Deriving formula for curve given a set of points

Question

I'm looking for a way to derive the equation of a curve that will fit a set of points.

I have a set of points like this:
{130,20},
{150,30},
{160,40},
{165,50},
{175,60},
{185,70},
{192,80},
{200,90},
{205,100},
{210,120},
{215,140}

How can I programmatically derive a formula for this curve? I'm writing software that will have different data for the X values but all data will follow the general shape of the curve.

For more background information, I'm estimating Training Stress Score (Y values) from heart rate (x values). More information on that here: https://www.trainingpeaks.com/blog/estimating-training-stress-score-tss/.

So given a heart rate of 170, it would return a value of 50. However, this should be able to be made more accurate with a curve since a heart rate of 174 should have a TSS value of closer to 60 than 50.

Since I'll be allowing a user to define their own heart rate values (depending on their own personal heart rate zones), the method of finding the curve will need to be derived from those values.

Answer 1

A simple approach which preserves the monotonicity (strict increasing property) of the data is linear interpolation.

In the case you mentioned for a heart rate of $170$, this occurs at the midpoint between the points $(165,50)$ and $(175,60)$. Linear interpolation thus returns the midpoint value of $55$ for heart rate $170$, and for heart rate $174$ we get:

$$ 50 + (174 - 165)\frac{60-50}{175-165} = 59 $$

In general one locates the two data points $(x_0,y_0)$ and $(x_1,y_1)$ which bracket an input value $X$, i.e. $x_0 \lt x \lt x_1$ in ascending order, and we calculate:

$$ y = y_0 + (x - x_0) \frac{y_1 - y_0}{x_1 - x_0} $$

Answer 2

I don't know much about the technical details for this kind of thing, but here is the way I heuristically think of polynomial approximation:

When I say point, I mean "generically," as in assuming that the points are distinct, and no $k+2$ live on a $k$-dimensional affine space (point, line, plane, etc.)
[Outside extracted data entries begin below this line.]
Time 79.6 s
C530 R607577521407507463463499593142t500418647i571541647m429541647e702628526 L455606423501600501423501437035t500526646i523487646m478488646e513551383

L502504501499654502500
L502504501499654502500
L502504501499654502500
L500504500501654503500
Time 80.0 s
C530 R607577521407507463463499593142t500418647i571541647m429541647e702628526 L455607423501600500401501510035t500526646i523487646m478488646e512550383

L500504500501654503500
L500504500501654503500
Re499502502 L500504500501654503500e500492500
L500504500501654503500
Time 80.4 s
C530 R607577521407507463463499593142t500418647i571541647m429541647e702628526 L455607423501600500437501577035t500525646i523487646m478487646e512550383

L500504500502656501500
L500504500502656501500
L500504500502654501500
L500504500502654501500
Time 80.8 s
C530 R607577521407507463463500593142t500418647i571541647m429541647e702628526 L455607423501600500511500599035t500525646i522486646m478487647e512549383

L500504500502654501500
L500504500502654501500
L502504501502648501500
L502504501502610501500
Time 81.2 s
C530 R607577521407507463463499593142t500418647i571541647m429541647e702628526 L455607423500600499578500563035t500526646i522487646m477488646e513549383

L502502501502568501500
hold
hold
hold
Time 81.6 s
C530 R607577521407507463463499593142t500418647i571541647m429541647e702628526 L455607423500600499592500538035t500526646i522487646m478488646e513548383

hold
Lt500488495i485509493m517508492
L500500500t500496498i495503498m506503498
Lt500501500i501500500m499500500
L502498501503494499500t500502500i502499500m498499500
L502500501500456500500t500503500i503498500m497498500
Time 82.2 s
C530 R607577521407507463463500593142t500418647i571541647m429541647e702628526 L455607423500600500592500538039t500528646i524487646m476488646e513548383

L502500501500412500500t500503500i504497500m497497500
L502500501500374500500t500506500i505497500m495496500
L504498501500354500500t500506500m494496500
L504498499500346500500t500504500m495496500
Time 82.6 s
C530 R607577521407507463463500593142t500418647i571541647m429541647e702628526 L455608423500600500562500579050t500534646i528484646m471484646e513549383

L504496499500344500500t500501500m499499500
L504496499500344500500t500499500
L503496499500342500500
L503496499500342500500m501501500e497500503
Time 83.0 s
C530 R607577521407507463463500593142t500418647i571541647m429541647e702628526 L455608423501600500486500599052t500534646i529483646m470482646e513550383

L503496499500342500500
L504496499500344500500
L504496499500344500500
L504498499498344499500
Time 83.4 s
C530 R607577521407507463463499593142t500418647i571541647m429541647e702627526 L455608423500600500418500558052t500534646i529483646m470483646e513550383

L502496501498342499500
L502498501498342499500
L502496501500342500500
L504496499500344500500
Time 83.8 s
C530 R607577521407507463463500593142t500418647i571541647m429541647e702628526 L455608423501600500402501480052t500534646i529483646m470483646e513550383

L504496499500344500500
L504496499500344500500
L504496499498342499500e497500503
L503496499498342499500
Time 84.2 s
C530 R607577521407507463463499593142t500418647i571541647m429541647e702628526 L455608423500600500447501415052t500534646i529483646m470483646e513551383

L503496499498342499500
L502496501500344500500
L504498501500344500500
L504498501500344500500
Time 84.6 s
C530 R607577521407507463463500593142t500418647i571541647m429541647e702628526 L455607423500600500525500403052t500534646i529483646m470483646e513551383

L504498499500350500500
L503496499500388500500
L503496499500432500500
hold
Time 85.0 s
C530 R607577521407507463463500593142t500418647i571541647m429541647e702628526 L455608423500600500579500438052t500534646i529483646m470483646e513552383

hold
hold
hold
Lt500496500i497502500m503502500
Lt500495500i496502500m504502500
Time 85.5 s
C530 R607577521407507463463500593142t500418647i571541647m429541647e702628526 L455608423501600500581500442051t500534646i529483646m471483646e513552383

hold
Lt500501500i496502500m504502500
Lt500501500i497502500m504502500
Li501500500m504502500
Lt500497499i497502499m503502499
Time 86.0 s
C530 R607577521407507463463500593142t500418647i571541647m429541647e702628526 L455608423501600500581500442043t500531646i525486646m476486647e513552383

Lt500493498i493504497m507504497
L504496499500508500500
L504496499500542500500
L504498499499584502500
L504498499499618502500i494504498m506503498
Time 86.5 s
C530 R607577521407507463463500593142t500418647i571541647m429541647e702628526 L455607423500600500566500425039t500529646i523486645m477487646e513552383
$2$ points determine a line.

$3$ points determine a quadratic

$11$ points determine a degree $10$ polynomial.

hence, we can make the following computation:

assuming that the curve is $p(x)=a_0+\cdots a_{10} x^{10}$, we can solve for the variables by substituting points $(x,y)=(a,b)$ and solving what is now a linear system of equations.

{130,20}, {150,30}, {160,40}, {165,50}, {175,60}, {185,70}, {192,80}, {200,90}, {205,100}, {210,120}, {215,140}

\begin{align*}20 &=a_0+\cdots+a_{10}\cdot130^{10}\\ 30 &=a_0+\cdots+a_{10}\cdot150^{10}\\ 40 &=a_0+\cdots+a_{10}\cdot160^{10}\\ 50 &=a_0+\cdots+a_{10}\cdot165^{10}\\ 60 &=a_0+\cdots+a_{10}\cdot175^{10}\\ 70 &=a_0+\cdots+a_{10}\cdot185^{10}\\ 80 &=a_0+\cdots+a_{10}\cdot192^{10}\\ 90 &=a_0+\cdots+a_{10}\cdot200^{10}\\ 100 &=a_0+\cdots+a_{10}\cdot205^{10}\\ 120 &=a_0+\cdots+a_{10}\cdot210^{10}\\ 140 &=a_0+\cdots+a_{10}\cdot215^{10}\\ \end{align*}

But solving this correctly will amount to row reducing matrices, since this is a $10 \times 10$ linear system of equations. I don't have time to punch this into an online calculator, but I think this should give you a "reasonable" approximation.